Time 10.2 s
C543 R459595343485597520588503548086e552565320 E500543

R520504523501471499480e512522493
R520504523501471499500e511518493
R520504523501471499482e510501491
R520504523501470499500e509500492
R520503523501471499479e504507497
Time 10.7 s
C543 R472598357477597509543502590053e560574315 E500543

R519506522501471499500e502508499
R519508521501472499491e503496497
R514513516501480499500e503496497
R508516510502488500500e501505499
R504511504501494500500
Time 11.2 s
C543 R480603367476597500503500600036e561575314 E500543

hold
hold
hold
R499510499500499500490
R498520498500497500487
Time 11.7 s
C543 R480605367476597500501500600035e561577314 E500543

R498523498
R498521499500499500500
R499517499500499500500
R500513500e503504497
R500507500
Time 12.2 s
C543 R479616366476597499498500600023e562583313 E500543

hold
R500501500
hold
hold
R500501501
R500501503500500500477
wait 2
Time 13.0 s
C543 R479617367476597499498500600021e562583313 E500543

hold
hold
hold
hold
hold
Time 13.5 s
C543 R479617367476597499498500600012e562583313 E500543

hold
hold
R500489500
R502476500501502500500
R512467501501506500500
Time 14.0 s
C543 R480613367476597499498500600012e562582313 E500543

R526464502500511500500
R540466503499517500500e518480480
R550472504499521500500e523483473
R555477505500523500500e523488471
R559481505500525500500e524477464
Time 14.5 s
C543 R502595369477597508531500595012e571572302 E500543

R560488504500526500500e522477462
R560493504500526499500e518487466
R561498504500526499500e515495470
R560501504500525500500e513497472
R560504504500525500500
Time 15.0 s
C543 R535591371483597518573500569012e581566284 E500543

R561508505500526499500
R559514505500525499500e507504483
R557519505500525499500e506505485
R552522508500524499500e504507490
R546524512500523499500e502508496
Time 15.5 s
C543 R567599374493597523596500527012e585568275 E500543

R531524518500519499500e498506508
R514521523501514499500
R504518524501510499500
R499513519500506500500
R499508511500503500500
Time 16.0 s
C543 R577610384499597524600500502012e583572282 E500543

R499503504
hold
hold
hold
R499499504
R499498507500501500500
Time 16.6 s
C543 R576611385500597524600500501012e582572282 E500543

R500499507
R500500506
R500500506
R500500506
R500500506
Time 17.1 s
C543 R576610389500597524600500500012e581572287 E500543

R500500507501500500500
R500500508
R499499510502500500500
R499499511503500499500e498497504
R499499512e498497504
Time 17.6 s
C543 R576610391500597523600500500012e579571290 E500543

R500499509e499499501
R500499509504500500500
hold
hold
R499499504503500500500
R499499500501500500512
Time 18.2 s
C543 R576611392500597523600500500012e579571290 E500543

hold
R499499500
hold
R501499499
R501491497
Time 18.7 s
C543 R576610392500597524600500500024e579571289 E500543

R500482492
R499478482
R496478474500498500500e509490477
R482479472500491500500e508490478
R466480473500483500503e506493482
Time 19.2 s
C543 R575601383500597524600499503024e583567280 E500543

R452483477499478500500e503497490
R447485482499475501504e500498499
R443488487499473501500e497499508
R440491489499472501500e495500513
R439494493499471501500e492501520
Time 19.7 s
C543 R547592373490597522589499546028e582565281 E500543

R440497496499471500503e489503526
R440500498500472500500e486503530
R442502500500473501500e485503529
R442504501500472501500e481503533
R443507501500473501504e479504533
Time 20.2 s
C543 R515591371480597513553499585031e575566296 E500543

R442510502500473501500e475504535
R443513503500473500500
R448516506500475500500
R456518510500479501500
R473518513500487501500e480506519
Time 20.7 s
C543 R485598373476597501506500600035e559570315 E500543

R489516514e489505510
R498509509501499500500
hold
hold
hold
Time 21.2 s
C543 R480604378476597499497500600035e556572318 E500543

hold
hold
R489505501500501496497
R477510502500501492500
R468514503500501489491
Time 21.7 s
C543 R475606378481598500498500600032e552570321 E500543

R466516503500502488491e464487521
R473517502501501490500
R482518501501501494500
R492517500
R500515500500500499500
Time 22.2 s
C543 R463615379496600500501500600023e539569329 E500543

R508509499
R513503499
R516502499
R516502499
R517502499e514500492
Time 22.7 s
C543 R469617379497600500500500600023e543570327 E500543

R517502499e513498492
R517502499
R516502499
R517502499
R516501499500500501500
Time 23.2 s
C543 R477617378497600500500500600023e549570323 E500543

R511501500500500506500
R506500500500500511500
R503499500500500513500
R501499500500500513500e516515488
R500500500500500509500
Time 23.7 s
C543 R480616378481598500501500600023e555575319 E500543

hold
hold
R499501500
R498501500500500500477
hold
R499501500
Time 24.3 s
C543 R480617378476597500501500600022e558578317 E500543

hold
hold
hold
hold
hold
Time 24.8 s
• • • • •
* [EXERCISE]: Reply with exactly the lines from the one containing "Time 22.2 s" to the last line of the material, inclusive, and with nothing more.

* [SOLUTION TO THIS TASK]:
Time 22.2 s
C543 R463615379496600500501500600023e539569329 E500543

R508509499
R513503499
R516502499
R516502499
R517502499e514500492
Time 22.7 s
C543 R469617379497600500500500600023e543570327 E500543

R517502499e513498492
R517502499
R516502499
R517502499
R516501499500500501500
Time 23.2 s
C543 R477617378497600500500500600023e549570323 E500543

R511501500500500506500
R506500500500500511500
R503499500500500513500
R501499500500500513500e516515488
R500500500500500509500
Time 23.7 s
C543 R480616378481598500501500600023e555575319 E500543

hold
hold
R499501500
R498501500500500500477
hold
R499501500
Time 24.3 s
C543 R480617378476597500501500600022e558578317 E500543

hold
hold
hold
hold
hold
Time 24.8 s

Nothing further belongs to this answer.